Вдруг, Павел беспокойно вздохнул, заворочался, протянул руку и, не открывая глаз, безошибочно нашёл мою ладонь. Притянул к груди. Узы тут же зажглись, стали ярче, точно в их огонь подкинули поленьев. Я задержала дыхание. “Проснулся? Или спит?” — перешептывались мысли в моей голове, а сердце билось так же, как если бы я снова оказалась на волосок от смерти.
“Не проснулся,” — поняла я спустя минуту. Облегчение боролось с разочарованием. Места на кровати Койота было ещё много. Не забирая свою ладонь из рук Павла, я аккуратно легла на бок, лицом к спящему, закрыла глаза. “Полежу одну минутку”, — пообещала я, и сама себе не поверила…
На душе, наконец, наступил штиль.
Сцена 14. Сон
Обнаруживаю себя в зале, освещённом лишь гигантскими, похожими на мраморные колонны, свечами. В углах копошатся пауки. Вокруг меня стоят тринадцать пустых стульев.
Я сижу неподалёку от них в луже чего-то зловонного, всюду кровь и исковерканные тела. Встаю, брезгливо отряхиваюсь, и тут слышу жалобное мяуканье.
Оборачиваюсь. Это Луи. Я его сразу узнаю, хотя он сейчас не серый, и вообще, больше похож на полупрозрачную дымку. Он сидит на оторванной голове мужчины, одиноко лежащей на одном из стульев. Но прежде чем я успеваю подойти, голова открывает глаза. У неё их оказывается целых три. Два обычных — голубых, и один чёрный, посреди лба — перетянут мутной плёнкой, какая бывает у людей больных катарактой.

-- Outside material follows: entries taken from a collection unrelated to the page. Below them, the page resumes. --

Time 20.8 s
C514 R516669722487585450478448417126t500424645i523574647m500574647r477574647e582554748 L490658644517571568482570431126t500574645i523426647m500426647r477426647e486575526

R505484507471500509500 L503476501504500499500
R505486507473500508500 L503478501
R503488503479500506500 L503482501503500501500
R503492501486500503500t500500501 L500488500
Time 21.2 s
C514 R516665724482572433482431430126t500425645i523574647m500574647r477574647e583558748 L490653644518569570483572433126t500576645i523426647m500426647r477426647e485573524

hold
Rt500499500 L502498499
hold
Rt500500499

Мужчина кривит запёкшиеся губы, из всех его глаз одновременно начинают течь кровавые слёзы.
— Это я виноват, — доносится до меня его хриплый голос. — Я их всех погубил. Они больше не родятся. Никогда не оживут. И мой ребёнок тоже. Я погубил душу своей доченьки. Нерождённого дитя! Погубил душу… — Кровавые слёзы растекаются лужами по полу. Голова кричит и плачет, а я думаю только о том, что нужно снять с неё Луи.

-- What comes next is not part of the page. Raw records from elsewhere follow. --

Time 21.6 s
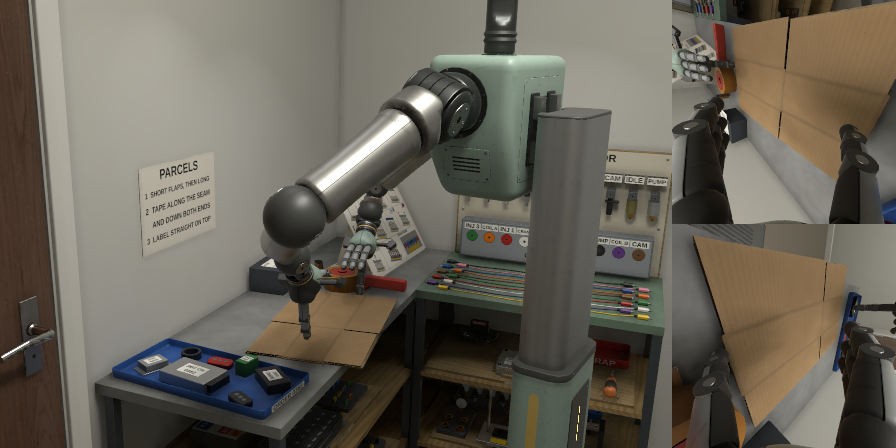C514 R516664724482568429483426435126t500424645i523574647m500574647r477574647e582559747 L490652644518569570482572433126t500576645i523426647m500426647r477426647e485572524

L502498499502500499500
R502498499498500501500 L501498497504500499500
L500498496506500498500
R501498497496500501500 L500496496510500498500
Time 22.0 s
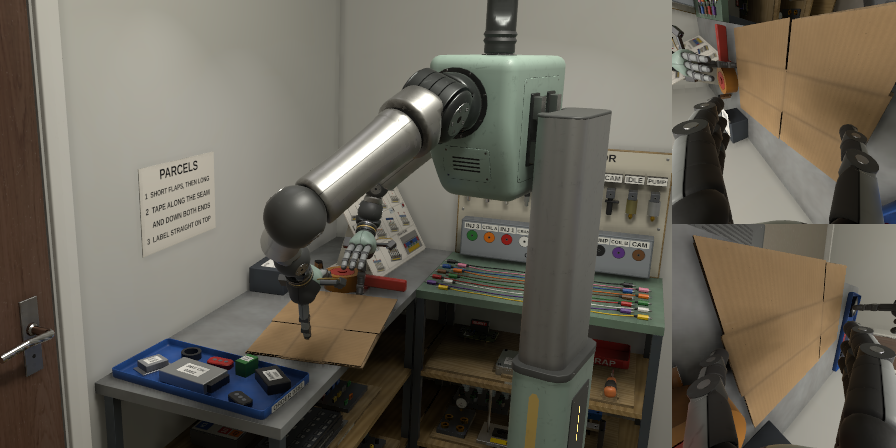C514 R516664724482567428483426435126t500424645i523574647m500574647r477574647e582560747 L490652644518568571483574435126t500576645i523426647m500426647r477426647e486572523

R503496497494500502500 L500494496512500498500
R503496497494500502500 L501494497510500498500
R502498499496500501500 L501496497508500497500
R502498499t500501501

Встаю на носочки и, ступая по сухим островкам, обходя оторванные конечности, добираюсь до рыдающей головы, тяну руки к Луи. Пальцы проходят насквозь, кожа немеет от холода.
— О, нет, нет, — бормочу я и пытаюсь снова. Котёнок смотрит на меня своими шоколадными глазюками снизу вверх и вдруг говорит:
— Вот мы и встретились, Аустина, — его голос больше всего напоминает эхо — гулкое и зыбкое, лишённое эмоций.
Почему-то в тот момент мне не кажется это странным, словно говорящие животные нынче в порядке вещей. Но то что происходит дальше, заставляет моё сердце сжаться от первобытного ужаса. Спрыгнув на пол, котёнок начинает меняться: его тело вытягивается к потолку до человеческого роста. По помещению туманом растекается тяжёлый полумрак.
Лоскуты света в страхе прячутся по углам, боясь быть съеденными тенями, а пауки, напротив, выползают из своих убежищ. Стены покрываются инеем. Передо мной уже не безобидный маленький зверёк, а существо без лица. Моя Тень. Моё проклятие.